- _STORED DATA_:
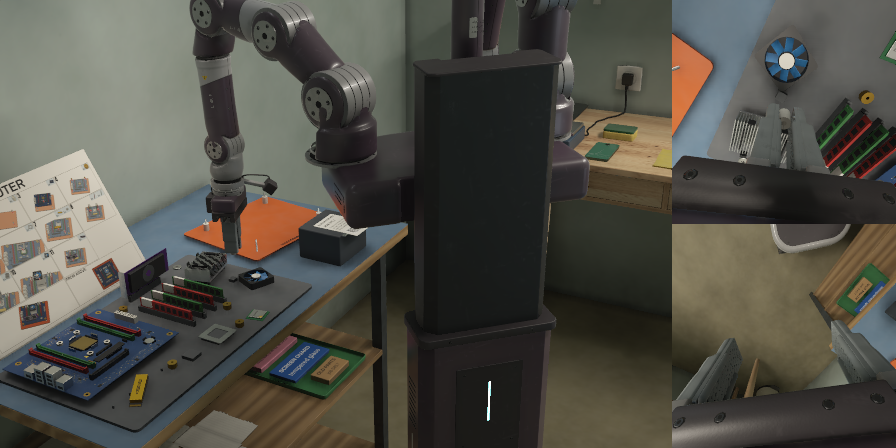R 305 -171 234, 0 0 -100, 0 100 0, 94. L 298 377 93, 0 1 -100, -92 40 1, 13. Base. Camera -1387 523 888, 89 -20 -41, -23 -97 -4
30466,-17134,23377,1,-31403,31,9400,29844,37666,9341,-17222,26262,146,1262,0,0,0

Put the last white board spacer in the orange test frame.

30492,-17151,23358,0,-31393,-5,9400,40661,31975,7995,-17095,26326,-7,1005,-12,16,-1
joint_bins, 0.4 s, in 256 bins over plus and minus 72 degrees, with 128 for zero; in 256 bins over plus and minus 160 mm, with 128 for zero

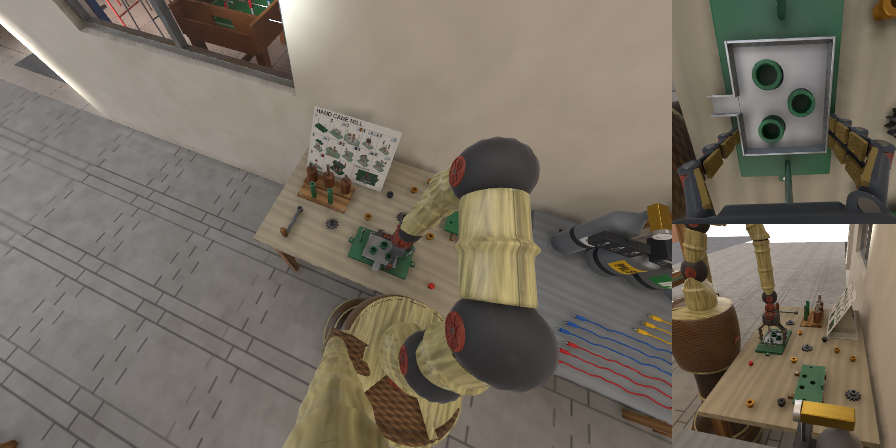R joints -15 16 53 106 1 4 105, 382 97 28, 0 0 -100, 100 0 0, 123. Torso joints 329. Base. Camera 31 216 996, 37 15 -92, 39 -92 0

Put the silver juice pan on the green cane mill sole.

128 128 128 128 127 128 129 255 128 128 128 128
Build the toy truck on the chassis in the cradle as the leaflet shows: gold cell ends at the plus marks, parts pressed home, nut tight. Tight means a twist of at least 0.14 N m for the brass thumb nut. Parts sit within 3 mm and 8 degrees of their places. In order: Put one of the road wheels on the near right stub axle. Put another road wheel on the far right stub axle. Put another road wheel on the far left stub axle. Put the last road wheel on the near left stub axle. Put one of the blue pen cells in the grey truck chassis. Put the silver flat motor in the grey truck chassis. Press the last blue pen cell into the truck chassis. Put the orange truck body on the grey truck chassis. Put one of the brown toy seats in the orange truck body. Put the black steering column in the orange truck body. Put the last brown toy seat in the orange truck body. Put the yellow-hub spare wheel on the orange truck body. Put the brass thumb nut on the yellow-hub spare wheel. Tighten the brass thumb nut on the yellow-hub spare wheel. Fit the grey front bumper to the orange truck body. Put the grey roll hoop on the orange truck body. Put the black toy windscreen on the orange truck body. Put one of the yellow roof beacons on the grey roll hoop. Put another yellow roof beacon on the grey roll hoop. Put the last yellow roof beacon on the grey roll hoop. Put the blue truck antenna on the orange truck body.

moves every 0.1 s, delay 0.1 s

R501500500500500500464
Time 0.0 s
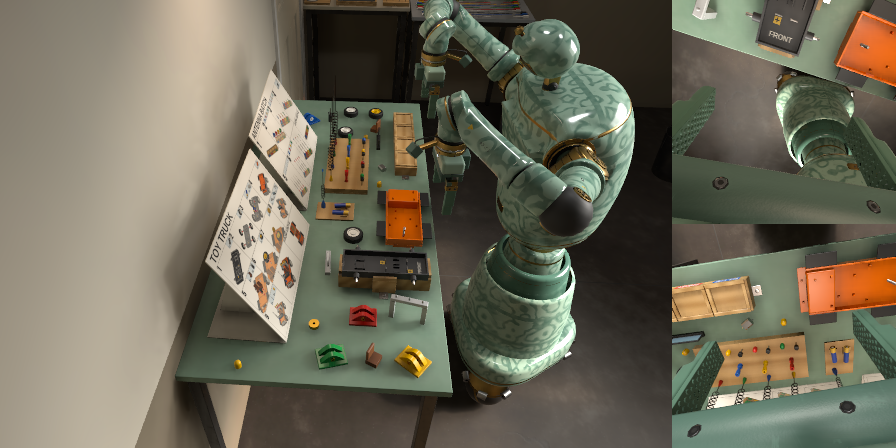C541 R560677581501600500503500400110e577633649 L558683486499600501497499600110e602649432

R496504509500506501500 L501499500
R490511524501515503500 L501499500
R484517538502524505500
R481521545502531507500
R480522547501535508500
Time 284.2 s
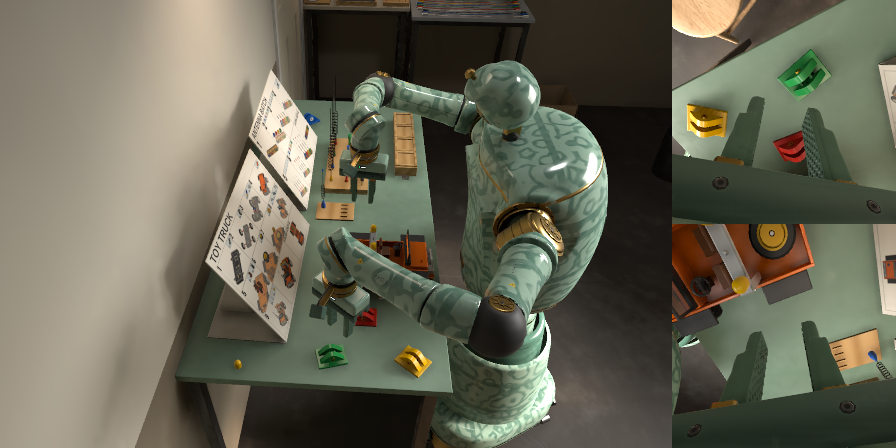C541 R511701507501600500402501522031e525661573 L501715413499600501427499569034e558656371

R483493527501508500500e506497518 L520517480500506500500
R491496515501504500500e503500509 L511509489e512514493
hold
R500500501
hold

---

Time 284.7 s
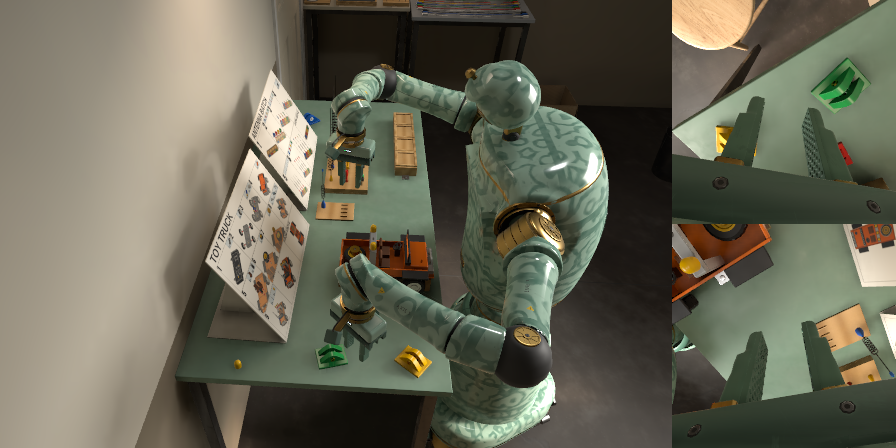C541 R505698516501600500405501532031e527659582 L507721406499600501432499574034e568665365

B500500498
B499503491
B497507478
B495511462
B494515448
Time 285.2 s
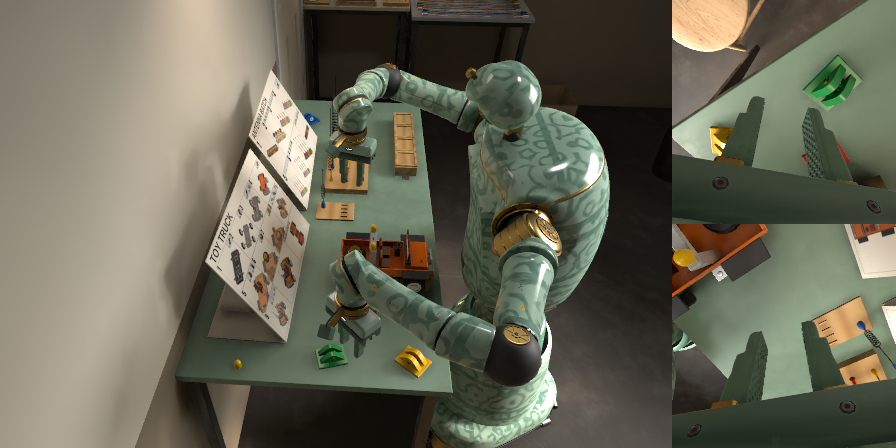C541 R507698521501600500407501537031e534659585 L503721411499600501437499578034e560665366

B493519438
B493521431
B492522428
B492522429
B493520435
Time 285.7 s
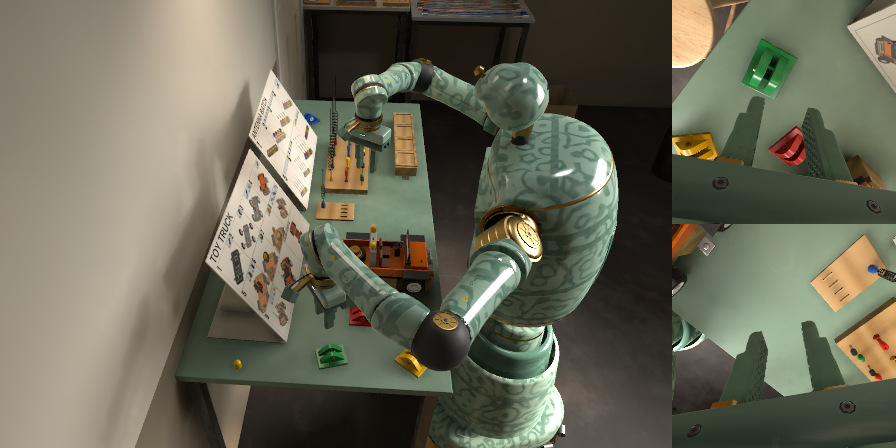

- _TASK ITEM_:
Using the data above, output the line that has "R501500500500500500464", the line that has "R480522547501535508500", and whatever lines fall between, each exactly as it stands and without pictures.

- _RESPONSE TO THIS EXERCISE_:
R501500500500500500464
Time 0.0 s
C541 R560677581501600500503500400110e577633649 L558683486499600501497499600110e602649432

R496504509500506501500 L501499500
R490511524501515503500 L501499500
R484517538502524505500
R481521545502531507500
R480522547501535508500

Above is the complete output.